Git gebruiken in Linux

Vanaf het einde van de jaren '80, toen versiebeheersoftware voor het eerst werd ontwikkeld, blijft Git de meest gebruiksvriendelijke tool voor het bijhouden van codewijzigingen.

Diensten zoals Github en Gitlab bieden opslag van code in een repository, vaak aangeduid als een 'Remote' repository. Ze fungeren als centrale opslag van code; Git kan een lokale code synchroniseren met de centrale code om zelfs complexe wijzigingen door meerdere gebruikers goed te beheren.

Installatie

Op Ubuntu, Debian en soortgelijke distributies, je kunt Git installeren door het volgende uit te voeren:

sudo apt install git

Opmerking: Voor oudere Ubuntu-versies (versie 14.04 en lager), moet u gebruik maken van apt-get in plaats van geschikt.

Op CentOS, Fedora en andere op Red Hat gebaseerde distributies, je kunt Git installeren door het volgende uit te voeren:

yum installeer git

Basis Git-opdrachten

Laten we enkele basiscommando's bekijken in git die ons zal helpen om wijzigingen in onze code bij te houden.

Om git in een lokale map in te schakelen, voer de onderstaande opdracht uit in de map in Terminal.

git init

Het creëert een verborgen map, .git, die git-configuratie en informatie over het bijhouden van wijzigingen bevat, als bestanden achteraf worden toegevoegd voor het bijhouden van wijzigingen.

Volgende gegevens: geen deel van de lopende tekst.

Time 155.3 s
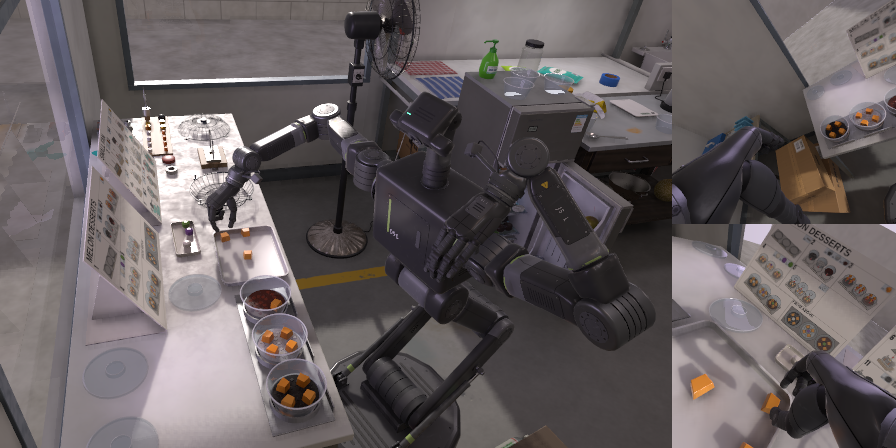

Gebruik het om git te initialiseren op een lokaal project.

Om een ​​externe map te klonen/downloaden en git erop te initialiseren, voer de onderstaande opdracht uit:

git kloon 

Hier, , is de url van een project op een externe repository. Het zal het externe project op het lokale systeem downloaden en een geïnitialiseerde git-map maken met de projectnaam.

Merk op dat het niet nodig is om te rennen git init nadat een project is gekloond.

Om wijzigingen uit een externe map te halen met git, voer de onderstaande opdracht uit:

git pull

Het pull-commando van git haalt alle wijzigingen op in de externe repository sinds de laatste pull of clone. De gebruiker moet eerst zijn lokale wijzigingen vastleggen voordat hij op afstand haalt, zodat lokale wijzigingen niet verloren gaan.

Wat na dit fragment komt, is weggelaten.